The Indian communist movement, in the broader sense of the term, is passing through a critical juncture. The CPI(M) and CPI recently held their Party Congresses. The CPI held its congress in Congress-ruled Kerala and the focus, for all practical purposes, was on facilitating an expected revival of the Congress to hold the BJP at bay! The CPI(M) held its Congress in TDP-ruled Andhra Pradesh and the star attraction (albeit ‘absentee’) of the entire show was Chandrababu Naidu who had a ‘courtesy meeting’ with his West Bengal counterpart! The land of Telengana is one state where the communist movement has not only a glorious past but also a vibrant present, its apparent electoral ‘marginalisation’ notwithstanding.

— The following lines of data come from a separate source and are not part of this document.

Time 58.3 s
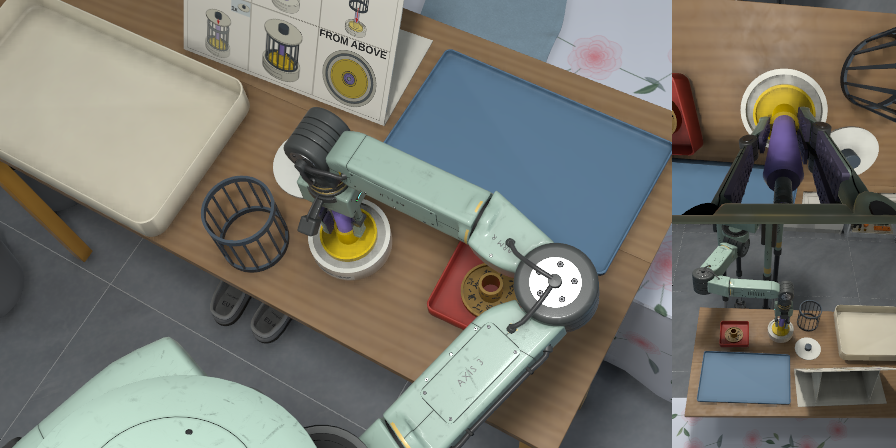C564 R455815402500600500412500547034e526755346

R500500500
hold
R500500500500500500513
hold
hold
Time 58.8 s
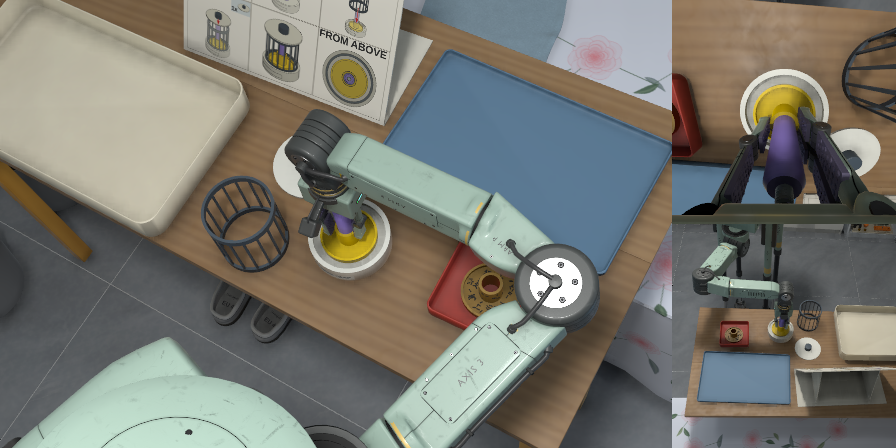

This is one state that has been particularly notorious for a most comprehensive implementation of the neo-liberal economic policies designed and dictated by the Fund-Bank establishment. And this is also the one state where as many as nine Left parties have a history of waging powerful united struggles. Yet an occasion like the highest assembly of the biggest communist party in the state was not used to address vital questions concerning the revival of the party and the future of Left unity. The illusion of weaning away the ‘prodigal’ TDP from the fold of the NDA got the better of the real interests of ongoing struggles in the state.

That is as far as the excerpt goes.